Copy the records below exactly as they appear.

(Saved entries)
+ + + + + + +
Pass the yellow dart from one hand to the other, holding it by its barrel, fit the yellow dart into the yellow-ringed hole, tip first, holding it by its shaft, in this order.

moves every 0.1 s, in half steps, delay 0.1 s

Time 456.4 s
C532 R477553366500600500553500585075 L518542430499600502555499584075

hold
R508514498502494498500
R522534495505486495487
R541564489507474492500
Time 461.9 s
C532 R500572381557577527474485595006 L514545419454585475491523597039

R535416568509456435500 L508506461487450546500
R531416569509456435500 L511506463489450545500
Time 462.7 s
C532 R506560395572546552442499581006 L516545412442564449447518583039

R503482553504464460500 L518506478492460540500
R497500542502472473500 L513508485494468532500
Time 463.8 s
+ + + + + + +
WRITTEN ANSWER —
Pass the yellow dart from one hand to the other, holding it by its barrel, fit the yellow dart into the yellow-ringed hole, tip first, holding it by its shaft, in this order.

moves every 0.1 s, in half steps, delay 0.1 s

Time 456.4 s
C532 R477553366500600500553500585075 L518542430499600502555499584075

hold
R508514498502494498500
R522534495505486495487
R541564489507474492500
Time 461.9 s
C532 R500572381557577527474485595006 L514545419454585475491523597039

R535416568509456435500 L508506461487450546500
R531416569509456435500 L511506463489450545500
Time 462.7 s
C532 R506560395572546552442499581006 L516545412442564449447518583039

R503482553504464460500 L518506478492460540500
R497500542502472473500 L513508485494468532500
Time 463.8 s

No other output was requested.